Just want to say thank u so much for your generous spirit.
Bless you,
S

I am loving reading your recipes!
Appreciate your time,
M

I’m very grateful to have your recipes in hand, especially starting out. Many thanks for the gift!
C

This is awesome!!
C

Thank you so much!
J

These beautiful people haven’t lost their limbs. They are right here where I am, with me, on this same frustrating journey. We haven’t given up hope. Each day we gain insight, we gain knowledge, and we gather the determination to keep going, to keep trying. There is nothing else but this–here and now. And what we do here and now may change our lives. Or not. All we know is we can never stop trying. There is so much to live for still.
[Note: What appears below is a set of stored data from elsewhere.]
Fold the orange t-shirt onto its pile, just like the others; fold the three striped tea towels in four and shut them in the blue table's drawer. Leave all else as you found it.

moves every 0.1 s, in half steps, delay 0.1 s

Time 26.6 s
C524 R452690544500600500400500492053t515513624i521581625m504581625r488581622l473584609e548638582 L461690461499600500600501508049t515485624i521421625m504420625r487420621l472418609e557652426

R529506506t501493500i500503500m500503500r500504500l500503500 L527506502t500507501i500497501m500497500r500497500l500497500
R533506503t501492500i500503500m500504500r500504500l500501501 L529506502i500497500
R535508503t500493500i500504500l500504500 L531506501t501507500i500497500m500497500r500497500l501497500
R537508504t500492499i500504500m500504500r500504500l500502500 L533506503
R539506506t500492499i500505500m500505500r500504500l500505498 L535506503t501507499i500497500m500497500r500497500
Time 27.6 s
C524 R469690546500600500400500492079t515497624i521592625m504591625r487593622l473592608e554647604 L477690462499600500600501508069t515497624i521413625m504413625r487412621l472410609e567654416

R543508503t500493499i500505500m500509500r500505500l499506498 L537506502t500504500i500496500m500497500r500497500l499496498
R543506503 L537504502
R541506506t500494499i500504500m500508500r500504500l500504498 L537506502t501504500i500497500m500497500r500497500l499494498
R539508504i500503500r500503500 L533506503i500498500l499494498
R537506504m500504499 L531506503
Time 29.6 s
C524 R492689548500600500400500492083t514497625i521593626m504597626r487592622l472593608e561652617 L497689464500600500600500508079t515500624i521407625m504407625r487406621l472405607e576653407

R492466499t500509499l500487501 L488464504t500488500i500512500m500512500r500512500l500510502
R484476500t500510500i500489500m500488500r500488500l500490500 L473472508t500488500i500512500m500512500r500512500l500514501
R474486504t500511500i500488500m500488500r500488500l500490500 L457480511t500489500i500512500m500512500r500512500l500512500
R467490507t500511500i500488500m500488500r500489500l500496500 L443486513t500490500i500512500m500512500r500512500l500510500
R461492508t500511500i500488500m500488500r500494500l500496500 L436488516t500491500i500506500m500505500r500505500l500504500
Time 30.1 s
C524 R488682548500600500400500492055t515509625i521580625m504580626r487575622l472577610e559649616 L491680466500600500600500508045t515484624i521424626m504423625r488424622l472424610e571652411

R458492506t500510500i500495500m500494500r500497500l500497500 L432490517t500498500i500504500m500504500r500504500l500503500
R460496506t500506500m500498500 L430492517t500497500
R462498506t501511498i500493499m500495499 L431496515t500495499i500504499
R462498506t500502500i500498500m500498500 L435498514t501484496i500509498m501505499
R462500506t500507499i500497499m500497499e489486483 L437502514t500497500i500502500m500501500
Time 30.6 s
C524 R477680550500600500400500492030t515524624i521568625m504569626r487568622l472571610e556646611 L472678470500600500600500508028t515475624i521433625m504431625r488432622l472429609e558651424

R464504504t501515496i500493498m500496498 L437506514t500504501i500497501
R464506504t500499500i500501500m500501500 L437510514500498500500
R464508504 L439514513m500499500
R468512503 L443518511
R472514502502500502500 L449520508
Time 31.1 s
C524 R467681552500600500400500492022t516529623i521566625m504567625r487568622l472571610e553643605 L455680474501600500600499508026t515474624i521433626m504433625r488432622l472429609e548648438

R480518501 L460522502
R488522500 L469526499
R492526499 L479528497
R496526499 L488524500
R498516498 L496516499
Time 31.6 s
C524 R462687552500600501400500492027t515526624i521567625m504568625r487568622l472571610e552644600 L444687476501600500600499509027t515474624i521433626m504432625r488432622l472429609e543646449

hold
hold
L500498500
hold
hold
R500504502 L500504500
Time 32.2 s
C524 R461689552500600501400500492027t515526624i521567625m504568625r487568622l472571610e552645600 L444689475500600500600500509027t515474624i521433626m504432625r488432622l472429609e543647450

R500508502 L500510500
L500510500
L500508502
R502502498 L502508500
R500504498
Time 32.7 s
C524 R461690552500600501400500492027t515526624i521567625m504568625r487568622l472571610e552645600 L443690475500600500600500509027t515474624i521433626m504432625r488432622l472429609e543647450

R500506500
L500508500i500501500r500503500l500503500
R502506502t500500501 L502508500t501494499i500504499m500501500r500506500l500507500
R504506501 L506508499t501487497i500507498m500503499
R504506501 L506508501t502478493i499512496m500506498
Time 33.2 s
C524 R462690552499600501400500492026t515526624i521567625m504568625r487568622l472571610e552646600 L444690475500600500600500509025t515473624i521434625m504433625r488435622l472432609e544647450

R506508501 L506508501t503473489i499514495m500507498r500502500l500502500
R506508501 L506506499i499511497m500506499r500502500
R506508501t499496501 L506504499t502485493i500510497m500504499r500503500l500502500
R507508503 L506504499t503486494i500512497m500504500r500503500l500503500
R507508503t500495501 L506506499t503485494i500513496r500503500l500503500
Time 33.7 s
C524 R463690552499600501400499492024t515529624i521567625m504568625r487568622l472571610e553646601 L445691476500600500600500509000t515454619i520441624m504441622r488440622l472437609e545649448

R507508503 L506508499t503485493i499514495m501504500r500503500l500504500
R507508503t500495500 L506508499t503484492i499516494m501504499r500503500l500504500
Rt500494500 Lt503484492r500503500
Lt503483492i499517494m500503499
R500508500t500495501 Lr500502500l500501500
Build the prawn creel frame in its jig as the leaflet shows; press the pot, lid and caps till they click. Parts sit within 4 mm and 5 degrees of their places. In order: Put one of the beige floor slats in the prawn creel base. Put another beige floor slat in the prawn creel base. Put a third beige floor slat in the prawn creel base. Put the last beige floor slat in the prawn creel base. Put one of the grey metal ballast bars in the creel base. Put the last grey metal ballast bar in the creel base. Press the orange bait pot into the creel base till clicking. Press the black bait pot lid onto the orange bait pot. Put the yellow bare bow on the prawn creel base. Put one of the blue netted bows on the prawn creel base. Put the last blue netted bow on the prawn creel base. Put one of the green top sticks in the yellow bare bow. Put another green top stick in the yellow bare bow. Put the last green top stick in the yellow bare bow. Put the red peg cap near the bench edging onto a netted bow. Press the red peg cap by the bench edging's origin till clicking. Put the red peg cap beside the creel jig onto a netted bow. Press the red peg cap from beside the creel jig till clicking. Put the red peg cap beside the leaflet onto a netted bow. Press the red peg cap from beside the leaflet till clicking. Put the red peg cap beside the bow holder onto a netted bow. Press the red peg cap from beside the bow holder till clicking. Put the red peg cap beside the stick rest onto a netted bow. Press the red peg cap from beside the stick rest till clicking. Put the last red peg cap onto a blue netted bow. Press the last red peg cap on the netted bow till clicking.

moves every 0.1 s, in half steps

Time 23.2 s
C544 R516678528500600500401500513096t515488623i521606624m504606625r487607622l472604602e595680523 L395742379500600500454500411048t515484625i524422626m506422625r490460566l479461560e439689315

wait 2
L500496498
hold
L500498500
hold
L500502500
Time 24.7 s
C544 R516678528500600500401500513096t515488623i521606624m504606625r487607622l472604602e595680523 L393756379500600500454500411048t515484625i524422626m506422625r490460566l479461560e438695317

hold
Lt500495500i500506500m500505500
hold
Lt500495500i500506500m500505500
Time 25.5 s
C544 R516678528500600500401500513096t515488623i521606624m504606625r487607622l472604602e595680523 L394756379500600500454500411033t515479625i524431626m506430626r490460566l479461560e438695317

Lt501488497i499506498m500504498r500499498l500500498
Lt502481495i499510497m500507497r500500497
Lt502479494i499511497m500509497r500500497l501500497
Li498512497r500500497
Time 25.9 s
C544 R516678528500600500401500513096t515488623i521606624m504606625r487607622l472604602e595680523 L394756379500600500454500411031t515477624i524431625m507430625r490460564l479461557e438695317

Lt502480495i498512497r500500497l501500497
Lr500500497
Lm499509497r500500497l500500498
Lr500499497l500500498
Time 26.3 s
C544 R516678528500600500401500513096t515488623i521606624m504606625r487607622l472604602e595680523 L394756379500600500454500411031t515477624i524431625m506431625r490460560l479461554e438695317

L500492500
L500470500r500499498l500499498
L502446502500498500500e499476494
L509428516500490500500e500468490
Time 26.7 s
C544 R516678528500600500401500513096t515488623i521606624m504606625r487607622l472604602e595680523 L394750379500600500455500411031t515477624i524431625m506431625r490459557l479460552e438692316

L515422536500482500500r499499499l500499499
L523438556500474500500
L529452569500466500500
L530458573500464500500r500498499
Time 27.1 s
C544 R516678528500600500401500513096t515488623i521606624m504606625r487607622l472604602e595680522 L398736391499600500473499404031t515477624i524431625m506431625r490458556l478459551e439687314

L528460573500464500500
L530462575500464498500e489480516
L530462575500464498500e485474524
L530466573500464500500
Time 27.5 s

Had I Lost a Limb: What It's Like to Live With Chronic Illness by Lectin Free Mama

 

5 Comments

  • Diana Schultz

    September 24, 2017 at 8:17 pm

    So vety heartbreaking for a parent over and over again. Living this moment, but hoping for a moment in the near future when we see a smile on your face and a bounce in your step. A time for renewed health which you are so deserving of Autumn. ❤ Mom & Dad

  • BJ Crouse

    October 2, 2017 at 12:44 am

    Thank you for writing with truth & feeling. Others who have like problems can relate with your words. I encourage you today to keep on, keeping on. Looking back on what you wrote, there are so many things that you can be thankful for in the place where you stand today. Be sure to dwell on the blessings you can be thankful for in each moment of your day, and not focus the hard places….for we all have hard places and they will always be there.
    They are our growing places, those things that stretch us and help us relate to others, or them to us. I wish you good things today and every day, and thank you again for being real and sharing.

    1. Autumn.m.boyle@gmail.com

      October 2, 2017 at 2:23 pm

      There are many, many things to be thankful for!

  • Lynda

    October 2, 2017 at 6:30 pm

    I am grateful for the recipes you have created that are Plant Paradox compliant. It is a real service to the rest of us. I am hoping for your recovery and continued good health thereafter. We love you.

    1. Autumn.m.boyle@gmail.com

      October 3, 2017 at 1:39 pm

      Thank you so much! I am humbled and grateful that so many are concerned. I hope to continue doing this for a long time!